Examine: Cooling Systems – Cooling fans, heat sinks and liquid cooling systems, to include thermal pads, etc. may be checked to see that they are in proper working condition. An inadequately functioning cooling system is virtually guaranteed to create a state of overheating.
Conductivity and Insulation Testing – The electric insulating properties of that component liable to develop some sort of overheating fault due to insulation breakdown may be measured.
SiC technology for power electronic devices and systems where thermal management is critical. SiC diodes and MOSFETs possess a superior thermal conductivity and temperature handling ability, can withstand up to 300 °C
Corrosion of Electrical Contacts
Corrosion can attack electrical contacts or even just connectors which moisture, chemicals, or other environment factors can attack. This creates a higher resistance path for the overall circuit with resultant heating and power loss, or in severe cases, outright failure.
Diagnosis:
Visual Inspection: Look for green verdigris build up or white powdery dusting on connectors or cadmium terminal.
Check for Loose Connections: Loose Connections or improper torque at Connections makes these conditions very prone to corrosion. Tighten Connections and check for continuity.
Use Corrosion Resistant For Materials:Contacts and other connectors vulnerable to ingress of moisture or in corrosive environments should be made of corrosion resistant material, such as stainless steel.
Electrical Arcing
Arcing occurs when an electrical current “jumps” from one conductor to another, usually when a switch is opened and its contacts are separated, or other devices such as ers.
Diagnosis:
Visual Inspection: Look for evidence of burnt contact, common in breakers and whole switches.

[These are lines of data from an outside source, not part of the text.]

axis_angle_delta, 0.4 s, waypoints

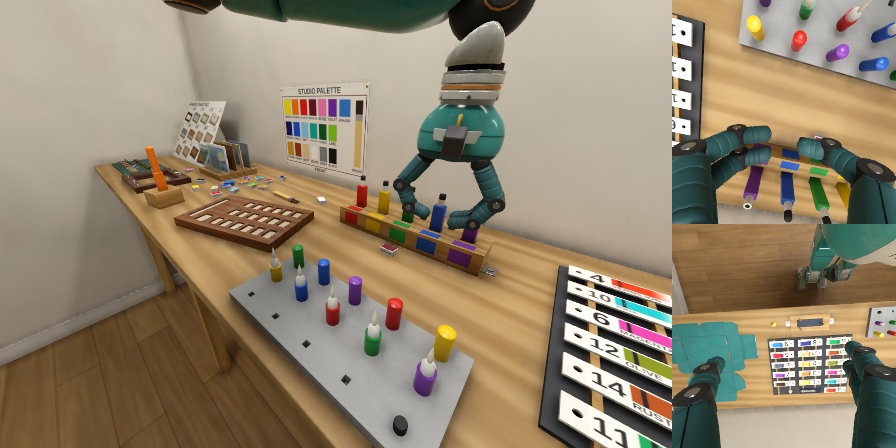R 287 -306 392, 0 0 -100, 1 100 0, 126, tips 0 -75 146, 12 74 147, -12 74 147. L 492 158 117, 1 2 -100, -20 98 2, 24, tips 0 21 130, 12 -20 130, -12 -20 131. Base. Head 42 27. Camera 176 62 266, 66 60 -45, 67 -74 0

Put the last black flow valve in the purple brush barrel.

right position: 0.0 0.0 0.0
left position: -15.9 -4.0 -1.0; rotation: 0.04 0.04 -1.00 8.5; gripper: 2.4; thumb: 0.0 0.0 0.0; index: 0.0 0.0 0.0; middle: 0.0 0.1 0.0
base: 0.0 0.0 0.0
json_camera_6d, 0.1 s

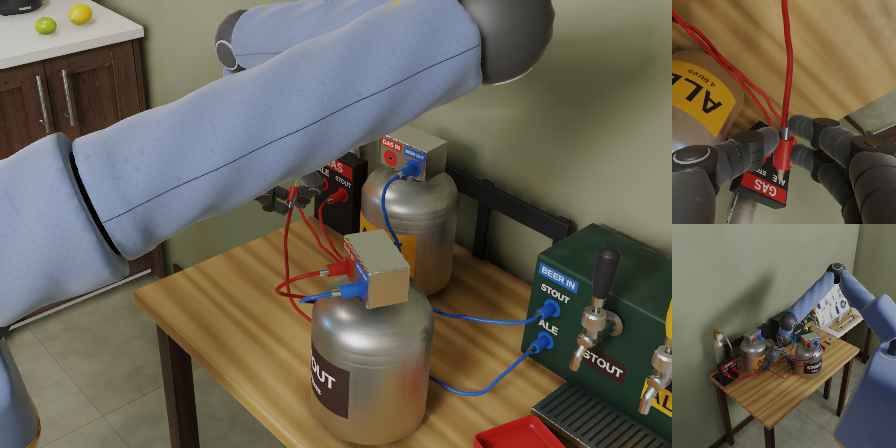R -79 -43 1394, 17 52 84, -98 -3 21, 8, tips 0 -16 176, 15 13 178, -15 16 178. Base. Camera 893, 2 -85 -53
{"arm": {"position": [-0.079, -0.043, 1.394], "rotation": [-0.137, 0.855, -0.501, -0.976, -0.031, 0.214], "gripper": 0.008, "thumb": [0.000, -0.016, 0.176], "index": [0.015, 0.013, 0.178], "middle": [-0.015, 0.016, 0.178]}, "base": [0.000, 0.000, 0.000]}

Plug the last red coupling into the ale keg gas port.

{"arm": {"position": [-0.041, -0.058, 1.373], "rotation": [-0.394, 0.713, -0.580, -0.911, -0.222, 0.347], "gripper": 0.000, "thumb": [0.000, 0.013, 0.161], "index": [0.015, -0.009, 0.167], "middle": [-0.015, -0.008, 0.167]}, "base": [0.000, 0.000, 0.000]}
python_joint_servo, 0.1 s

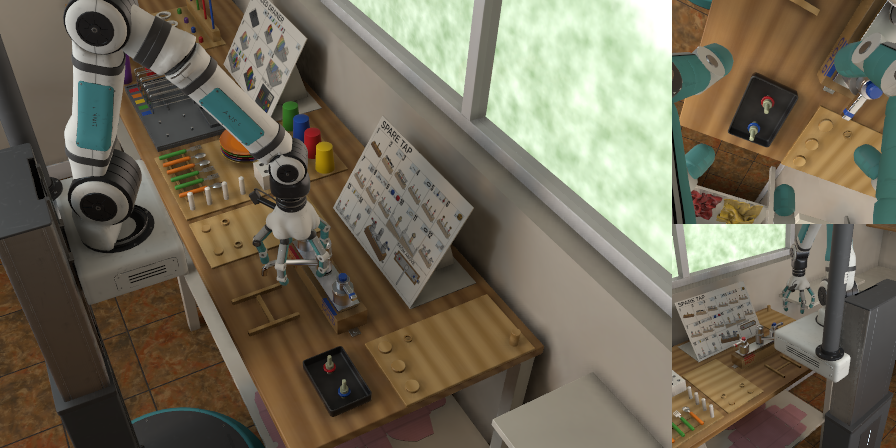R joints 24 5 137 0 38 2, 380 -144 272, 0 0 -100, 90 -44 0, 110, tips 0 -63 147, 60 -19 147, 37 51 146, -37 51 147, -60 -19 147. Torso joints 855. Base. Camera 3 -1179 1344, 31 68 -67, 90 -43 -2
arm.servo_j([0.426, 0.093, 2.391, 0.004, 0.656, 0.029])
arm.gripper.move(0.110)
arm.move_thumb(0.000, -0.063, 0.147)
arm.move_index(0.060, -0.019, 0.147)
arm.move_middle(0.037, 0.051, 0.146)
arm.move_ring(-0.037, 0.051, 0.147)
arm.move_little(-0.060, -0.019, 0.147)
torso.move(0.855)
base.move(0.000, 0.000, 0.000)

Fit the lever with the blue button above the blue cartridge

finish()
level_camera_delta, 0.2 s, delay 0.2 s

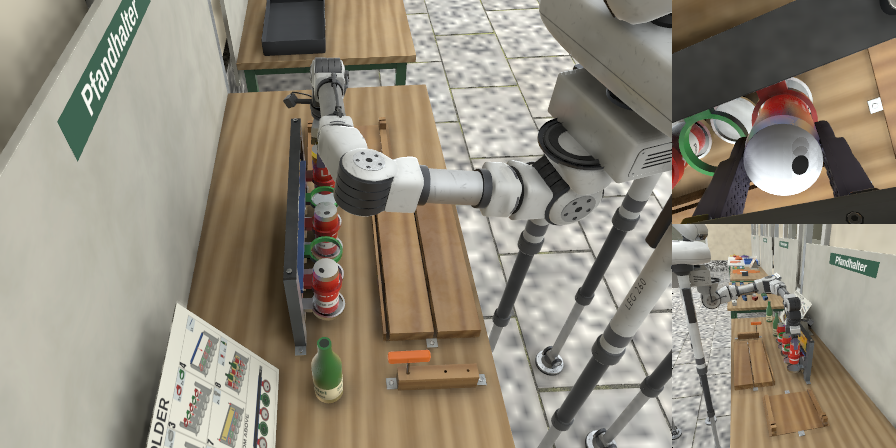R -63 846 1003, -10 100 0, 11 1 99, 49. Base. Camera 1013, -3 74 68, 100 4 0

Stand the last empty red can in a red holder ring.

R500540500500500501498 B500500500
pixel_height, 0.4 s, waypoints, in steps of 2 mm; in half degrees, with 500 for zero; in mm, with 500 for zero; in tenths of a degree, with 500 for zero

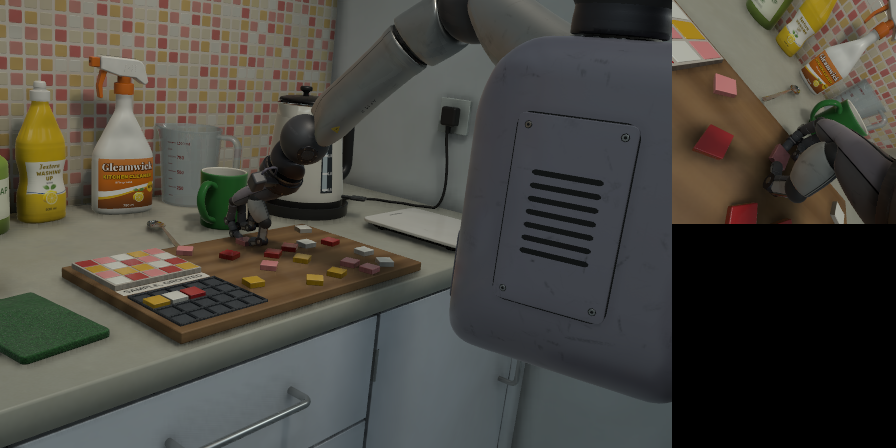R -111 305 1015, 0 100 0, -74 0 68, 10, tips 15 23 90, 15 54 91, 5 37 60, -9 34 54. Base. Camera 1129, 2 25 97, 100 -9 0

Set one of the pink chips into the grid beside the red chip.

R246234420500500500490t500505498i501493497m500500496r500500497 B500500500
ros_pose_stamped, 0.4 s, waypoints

Arc-Fault Circuit Interrupter or AFCI’s. These detectors sense the unique characteristics of arcing and go on interrupting the circuit, if required. You may wish to use this as a special safety add on. And do.
Switch Tests: An ordinary test for switches and whole breakers is simply switching them on and off and seeing that their make and break characteristics are correct. There should be no visible sparking or burning or other indications of broken contacts.
Classification: SiC is often a design solution in arc-fault detection and mitigation systems. SiC has a fast-switching speed and is heat tolerant.
Conclusion
You hopefully now have a few more ideas about electrical system fault and its diagnosis. Remember “proper training and education on your part are paramount in assiduously diagnosing and eliminating, before they occur, the common system bumps in the road that can, if neglected, be easily turned into bugs in the show and become an expense you can ill afford, either monetarily or in costly downtime.